Y el loco desarrollaba su vasto plan, el sistema de poleas, pesos, compensaciones, tornillos y barras que habían de fijar, mal de su grado, al rebelde planeta, quitándole las ganas de hacer cabriolas…

-¡Con qué atención oía nuestro don Diego a ese demente! -observó el director, siempre bromista, cuando salieron del patio-. Hasta parece que se ha quedado meditabundo. ¿A que sí?

-En efecto -contestó Diego, alzando la cabeza-, le aseguro a usted que me ha dado qué pensar el hombre.

-¡Extraña manía! -advirtió uno de los que acompañaban a Diego, rico propietario muy rígido y neto en sus ideas-. Es el primer caso que veo.

Diego calló, y al día siguiente salió de Villantigua, despedido por entusiasta multitud que quiso vitorearle una vez más.

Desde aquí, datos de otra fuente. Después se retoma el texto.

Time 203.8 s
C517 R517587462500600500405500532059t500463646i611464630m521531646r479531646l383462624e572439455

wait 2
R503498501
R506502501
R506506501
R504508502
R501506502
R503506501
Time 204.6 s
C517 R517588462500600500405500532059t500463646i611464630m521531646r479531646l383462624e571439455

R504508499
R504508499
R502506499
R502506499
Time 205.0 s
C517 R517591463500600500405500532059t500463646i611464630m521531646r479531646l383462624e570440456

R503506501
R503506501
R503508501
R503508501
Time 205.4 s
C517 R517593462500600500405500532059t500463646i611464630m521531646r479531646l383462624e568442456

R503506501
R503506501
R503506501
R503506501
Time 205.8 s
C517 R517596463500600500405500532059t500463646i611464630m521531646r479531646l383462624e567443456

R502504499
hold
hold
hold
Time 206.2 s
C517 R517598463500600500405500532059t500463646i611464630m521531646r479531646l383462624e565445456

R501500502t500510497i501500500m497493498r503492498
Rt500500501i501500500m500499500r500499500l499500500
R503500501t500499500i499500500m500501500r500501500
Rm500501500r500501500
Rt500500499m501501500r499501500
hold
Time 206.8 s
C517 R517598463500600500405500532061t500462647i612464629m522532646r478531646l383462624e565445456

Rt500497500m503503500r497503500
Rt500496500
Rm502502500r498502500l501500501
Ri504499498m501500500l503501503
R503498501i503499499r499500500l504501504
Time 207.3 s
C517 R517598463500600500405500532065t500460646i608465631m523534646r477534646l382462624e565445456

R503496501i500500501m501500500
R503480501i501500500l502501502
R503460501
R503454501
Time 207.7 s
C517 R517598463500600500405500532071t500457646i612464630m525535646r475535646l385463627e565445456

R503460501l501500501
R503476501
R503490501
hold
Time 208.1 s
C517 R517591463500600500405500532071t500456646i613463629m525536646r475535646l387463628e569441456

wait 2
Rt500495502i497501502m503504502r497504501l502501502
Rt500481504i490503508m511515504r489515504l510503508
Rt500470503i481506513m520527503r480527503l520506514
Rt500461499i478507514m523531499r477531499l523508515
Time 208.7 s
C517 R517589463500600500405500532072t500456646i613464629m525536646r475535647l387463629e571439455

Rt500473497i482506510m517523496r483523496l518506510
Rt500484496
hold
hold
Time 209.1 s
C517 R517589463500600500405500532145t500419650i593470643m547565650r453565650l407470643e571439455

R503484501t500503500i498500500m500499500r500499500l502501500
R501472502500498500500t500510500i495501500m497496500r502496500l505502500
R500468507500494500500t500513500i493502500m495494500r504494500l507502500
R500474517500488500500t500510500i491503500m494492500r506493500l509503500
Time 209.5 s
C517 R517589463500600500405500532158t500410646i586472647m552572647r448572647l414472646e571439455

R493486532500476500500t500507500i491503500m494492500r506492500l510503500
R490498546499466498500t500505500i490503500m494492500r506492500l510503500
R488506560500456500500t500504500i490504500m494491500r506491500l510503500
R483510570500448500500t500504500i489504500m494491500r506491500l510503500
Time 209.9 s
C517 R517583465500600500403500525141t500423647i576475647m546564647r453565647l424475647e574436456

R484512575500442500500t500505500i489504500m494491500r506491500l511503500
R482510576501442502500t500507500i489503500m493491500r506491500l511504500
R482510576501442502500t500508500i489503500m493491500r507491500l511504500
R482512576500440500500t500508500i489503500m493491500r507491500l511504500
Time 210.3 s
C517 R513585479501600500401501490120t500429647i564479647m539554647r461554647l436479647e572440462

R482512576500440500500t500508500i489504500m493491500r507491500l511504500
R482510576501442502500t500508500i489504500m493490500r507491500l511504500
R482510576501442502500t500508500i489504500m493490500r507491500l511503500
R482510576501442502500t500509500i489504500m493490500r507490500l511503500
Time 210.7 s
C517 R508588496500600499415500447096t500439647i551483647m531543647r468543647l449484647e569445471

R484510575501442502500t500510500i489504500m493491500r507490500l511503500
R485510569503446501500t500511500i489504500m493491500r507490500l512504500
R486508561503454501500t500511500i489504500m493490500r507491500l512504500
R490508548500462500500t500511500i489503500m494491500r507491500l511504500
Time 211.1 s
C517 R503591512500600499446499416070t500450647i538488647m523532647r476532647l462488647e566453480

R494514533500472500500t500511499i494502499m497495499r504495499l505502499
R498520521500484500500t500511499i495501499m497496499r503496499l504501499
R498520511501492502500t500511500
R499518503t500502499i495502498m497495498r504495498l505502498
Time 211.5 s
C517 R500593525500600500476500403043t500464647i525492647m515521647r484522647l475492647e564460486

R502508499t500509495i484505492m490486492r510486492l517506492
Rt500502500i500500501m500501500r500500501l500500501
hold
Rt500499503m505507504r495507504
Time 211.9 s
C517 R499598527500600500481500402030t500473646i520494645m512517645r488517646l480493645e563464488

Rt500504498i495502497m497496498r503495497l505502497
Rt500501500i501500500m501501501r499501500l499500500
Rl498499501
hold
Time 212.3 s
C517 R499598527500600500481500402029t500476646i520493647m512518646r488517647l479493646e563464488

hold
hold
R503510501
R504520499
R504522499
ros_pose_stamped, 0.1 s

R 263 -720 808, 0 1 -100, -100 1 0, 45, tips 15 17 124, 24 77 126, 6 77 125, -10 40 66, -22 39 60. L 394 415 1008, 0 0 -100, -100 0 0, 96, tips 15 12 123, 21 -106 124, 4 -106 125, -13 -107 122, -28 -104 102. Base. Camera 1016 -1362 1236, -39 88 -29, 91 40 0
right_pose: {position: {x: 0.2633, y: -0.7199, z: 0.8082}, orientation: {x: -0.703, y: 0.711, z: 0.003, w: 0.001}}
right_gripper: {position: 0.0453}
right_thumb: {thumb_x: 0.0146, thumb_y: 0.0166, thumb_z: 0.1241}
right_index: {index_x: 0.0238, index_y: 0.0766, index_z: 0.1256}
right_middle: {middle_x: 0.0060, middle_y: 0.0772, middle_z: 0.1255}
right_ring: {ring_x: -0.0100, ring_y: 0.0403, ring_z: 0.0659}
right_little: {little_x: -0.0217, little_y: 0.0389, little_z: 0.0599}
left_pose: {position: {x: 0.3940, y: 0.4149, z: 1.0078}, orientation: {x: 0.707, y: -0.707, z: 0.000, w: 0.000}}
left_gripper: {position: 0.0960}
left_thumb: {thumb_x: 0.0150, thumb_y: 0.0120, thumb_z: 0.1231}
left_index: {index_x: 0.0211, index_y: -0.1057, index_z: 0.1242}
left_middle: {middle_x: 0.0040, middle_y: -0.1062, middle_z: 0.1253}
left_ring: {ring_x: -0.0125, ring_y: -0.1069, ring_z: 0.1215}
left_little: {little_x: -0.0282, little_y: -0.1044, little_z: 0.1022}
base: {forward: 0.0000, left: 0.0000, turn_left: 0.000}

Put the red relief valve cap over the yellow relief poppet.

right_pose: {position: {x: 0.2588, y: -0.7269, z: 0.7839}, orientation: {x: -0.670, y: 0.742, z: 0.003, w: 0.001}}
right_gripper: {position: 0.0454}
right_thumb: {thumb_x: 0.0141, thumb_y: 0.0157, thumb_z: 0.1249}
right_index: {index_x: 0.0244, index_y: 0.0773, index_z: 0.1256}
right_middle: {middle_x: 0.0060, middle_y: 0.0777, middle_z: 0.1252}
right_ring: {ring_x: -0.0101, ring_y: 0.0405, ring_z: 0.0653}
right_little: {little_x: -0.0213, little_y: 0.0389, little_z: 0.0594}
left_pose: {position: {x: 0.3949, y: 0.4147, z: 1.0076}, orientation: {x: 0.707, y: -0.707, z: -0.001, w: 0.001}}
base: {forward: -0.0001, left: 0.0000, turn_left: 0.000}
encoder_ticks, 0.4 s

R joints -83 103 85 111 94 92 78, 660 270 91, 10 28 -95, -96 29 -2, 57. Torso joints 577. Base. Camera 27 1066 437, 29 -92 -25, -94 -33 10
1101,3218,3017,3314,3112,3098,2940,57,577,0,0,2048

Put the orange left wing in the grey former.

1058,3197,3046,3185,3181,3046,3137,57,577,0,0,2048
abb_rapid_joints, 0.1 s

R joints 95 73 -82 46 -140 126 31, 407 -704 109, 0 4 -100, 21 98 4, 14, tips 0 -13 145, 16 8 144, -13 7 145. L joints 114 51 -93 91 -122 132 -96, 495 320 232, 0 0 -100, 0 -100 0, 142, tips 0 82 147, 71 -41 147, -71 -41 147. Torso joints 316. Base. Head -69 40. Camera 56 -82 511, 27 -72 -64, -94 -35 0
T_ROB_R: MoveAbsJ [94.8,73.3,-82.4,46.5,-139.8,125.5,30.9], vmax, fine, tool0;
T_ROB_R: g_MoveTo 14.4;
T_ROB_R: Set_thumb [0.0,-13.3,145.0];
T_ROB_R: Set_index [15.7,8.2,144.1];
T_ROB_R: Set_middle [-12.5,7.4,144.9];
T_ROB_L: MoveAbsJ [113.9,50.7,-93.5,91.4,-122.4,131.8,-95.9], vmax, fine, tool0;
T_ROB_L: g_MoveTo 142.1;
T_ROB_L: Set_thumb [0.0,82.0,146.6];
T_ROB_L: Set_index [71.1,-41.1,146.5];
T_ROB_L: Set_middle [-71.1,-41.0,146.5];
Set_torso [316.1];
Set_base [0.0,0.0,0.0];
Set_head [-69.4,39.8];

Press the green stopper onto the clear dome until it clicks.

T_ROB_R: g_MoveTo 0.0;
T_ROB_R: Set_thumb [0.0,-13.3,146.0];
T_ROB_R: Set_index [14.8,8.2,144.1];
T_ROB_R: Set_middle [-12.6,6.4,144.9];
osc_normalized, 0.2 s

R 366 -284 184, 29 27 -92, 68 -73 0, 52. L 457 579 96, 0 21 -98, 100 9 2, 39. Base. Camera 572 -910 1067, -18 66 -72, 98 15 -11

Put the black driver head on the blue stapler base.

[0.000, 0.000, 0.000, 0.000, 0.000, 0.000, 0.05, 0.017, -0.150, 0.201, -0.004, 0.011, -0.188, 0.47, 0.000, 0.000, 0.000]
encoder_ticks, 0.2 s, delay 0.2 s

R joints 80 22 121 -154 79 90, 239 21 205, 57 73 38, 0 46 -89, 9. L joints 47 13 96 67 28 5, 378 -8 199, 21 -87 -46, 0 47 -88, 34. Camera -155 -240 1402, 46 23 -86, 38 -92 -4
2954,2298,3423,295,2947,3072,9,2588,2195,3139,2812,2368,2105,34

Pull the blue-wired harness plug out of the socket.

Honda y amarga fue la decepción que padecieron los villantigüenses o villantigüeños aquel invierno mismo, cuando se reunieron las Cortes. ¡Diego Fortaleza, el propio Diego, el Niño de Plata, el adalid del pasado, apostató, reconociendo lo presente, deponiendo su actitud quijotesca y noble, envainando su fulgurante espada de arcángel exterminador, y dedicándose exclusivamente a una campaña de moralidad administrativa, raquítico fin de tan brillantes esperanzas! La Voz del Empíreo le excomulgó, y La Santa Maldición fue más lejos, pues le supuso vendido al Gobierno por un plato de lentejas viles. En Villantigua se organizó un comité numeroso, sin más programa que el de silbar a Diego Fortaleza cuando aporte otra vez por allí, ¡que no aportará el muy Judas!

La única persona que aún habla bien de Diego es el director del manicomio, porque el joven diputado le envió varias cajas de soberbios Londres, con encargo de ofrecer una al loco que ha descubierto la manera de parar el mundo.